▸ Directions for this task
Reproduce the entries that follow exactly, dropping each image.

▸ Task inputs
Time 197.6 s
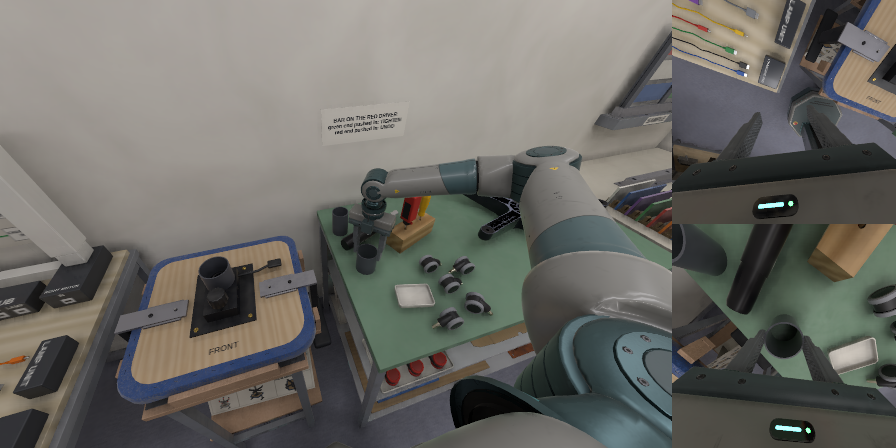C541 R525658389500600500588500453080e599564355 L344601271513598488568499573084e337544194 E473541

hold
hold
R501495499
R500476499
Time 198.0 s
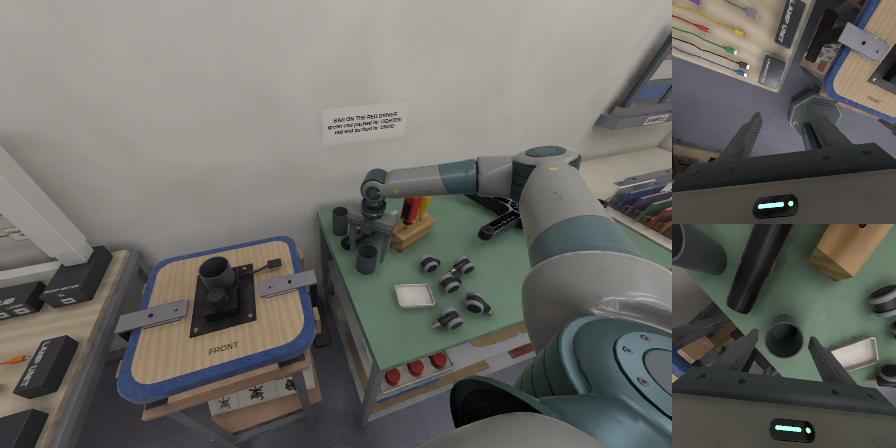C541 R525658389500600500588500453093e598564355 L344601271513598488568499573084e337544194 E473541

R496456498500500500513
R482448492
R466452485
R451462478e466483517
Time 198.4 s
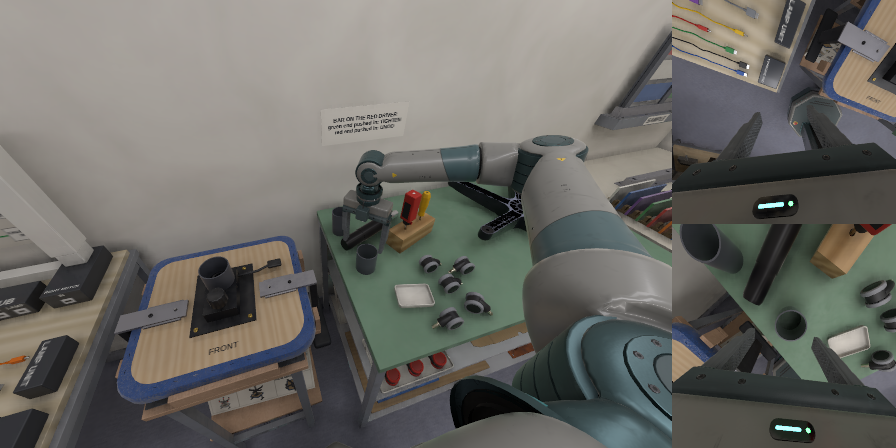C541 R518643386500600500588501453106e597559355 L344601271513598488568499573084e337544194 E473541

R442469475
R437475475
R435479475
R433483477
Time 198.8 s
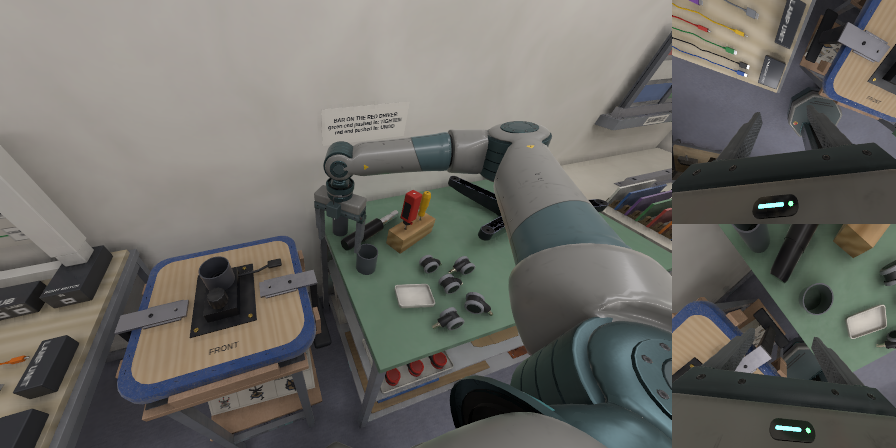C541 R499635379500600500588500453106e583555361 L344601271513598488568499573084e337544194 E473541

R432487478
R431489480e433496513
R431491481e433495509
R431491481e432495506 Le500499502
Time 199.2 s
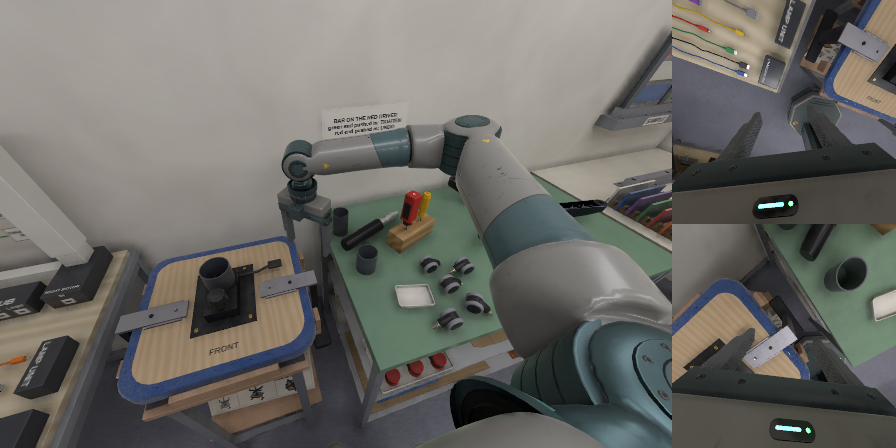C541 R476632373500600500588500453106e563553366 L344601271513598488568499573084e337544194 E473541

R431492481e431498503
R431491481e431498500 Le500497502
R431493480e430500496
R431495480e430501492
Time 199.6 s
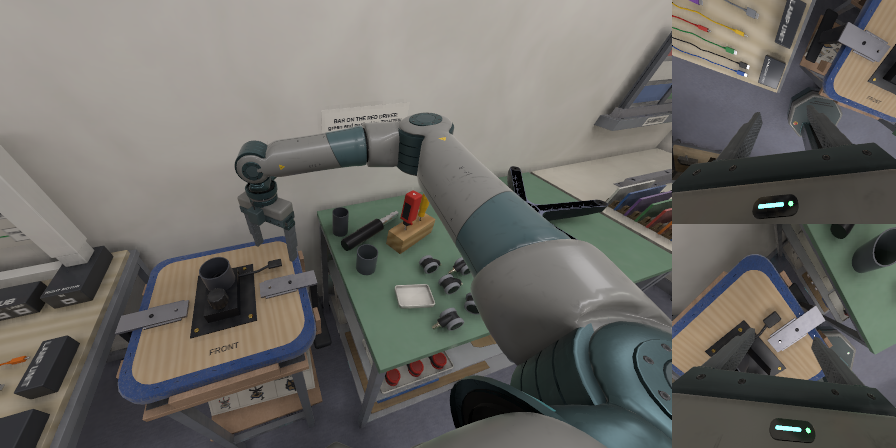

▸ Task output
Time 197.6 s
C541 R525658389500600500588500453080e599564355 L344601271513598488568499573084e337544194 E473541

hold
hold
R501495499
R500476499
Time 198.0 s
C541 R525658389500600500588500453093e598564355 L344601271513598488568499573084e337544194 E473541

R496456498500500500513
R482448492
R466452485
R451462478e466483517
Time 198.4 s
C541 R518643386500600500588501453106e597559355 L344601271513598488568499573084e337544194 E473541

R442469475
R437475475
R435479475
R433483477
Time 198.8 s
C541 R499635379500600500588500453106e583555361 L344601271513598488568499573084e337544194 E473541

R432487478
R431489480e433496513
R431491481e433495509
R431491481e432495506 Le500499502
Time 199.2 s
C541 R476632373500600500588500453106e563553366 L344601271513598488568499573084e337544194 E473541

R431492481e431498503
R431491481e431498500 Le500497502
R431493480e430500496
R431495480e430501492
Time 199.6 s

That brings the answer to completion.